Me ardía la cara como si me hubiera abofeteado. “¿Alguien como yo?”
“Seamos sinceras”, continúa, doblando la servilleta con precisión. “Tu familia no tiene un legado. No eres… bueno, no eres precisamente el tipo de mujer que transmite cosas así. Nos pertenece. Donde realmente importa”.
Me quedé allí paralizado, con las palabras golpeándome como dardos diminutos. Entonces, con la misma naturalidad con la que me pedía que le pasara la sal, me extendió la mano.
—Anda, devuélvemelo ahora. Lo guardaré a buen recaudo.

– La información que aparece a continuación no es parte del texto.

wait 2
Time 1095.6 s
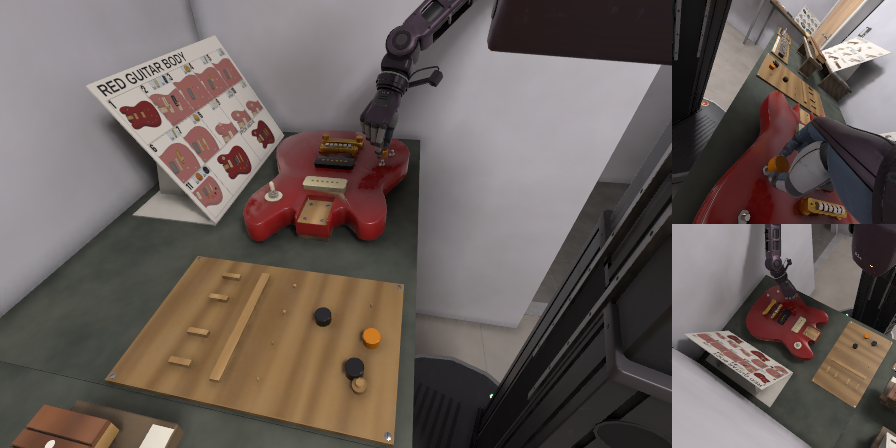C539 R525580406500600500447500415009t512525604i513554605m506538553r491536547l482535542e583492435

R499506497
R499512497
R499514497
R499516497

No sabía qué decir y no quería armar un escándalo. Su forma de decirlo —como si fuera obvio que no lo merecía— me hizo sentir pequeño e insignificante.

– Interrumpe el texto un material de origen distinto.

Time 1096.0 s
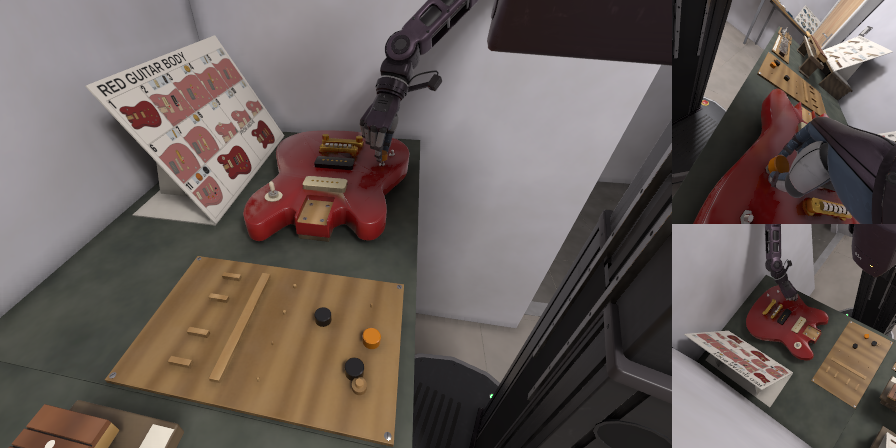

Entonces me saqué el anillo de mi dedo, lo puse sobre la mesa y me disculpé para ir al baño antes de que alguien viera las lágrimas brotar de mis ojos.
“No le cuentes esto a Adam”, me dijo. “Solo lo molestaría, y no hay necesidad”.
Me quedé en ese baño durante lo que me pareció una eternidad, mirándome en el espejo. La zona desnuda de mi dedo no me sentaba bien, como un diente faltante que no puedes evitar tocar con la lengua.
“Tranquilízate”, le susurré a mi reflejo. Tenía los ojos rojos, pero me eché agua fría en la cara hasta que me vi más o menos normal.
Cuando regresé al comedor, Adam me miró preocupado.
“¿Está todo bien?”, preguntó, extendiendo la mano hacia mí por debajo de la mesa.
Asentí, manteniendo la mano izquierda cuidadosamente escondida en mi regazo. “Solo me duele la cabeza.”
Diane me sonrió desde el otro lado de la mesa, sin ver el anillo. «Pobrecita. ¿Quieres una aspirina?»
—No, gracias —dije, forzando una sonrisa—. Todo irá bien.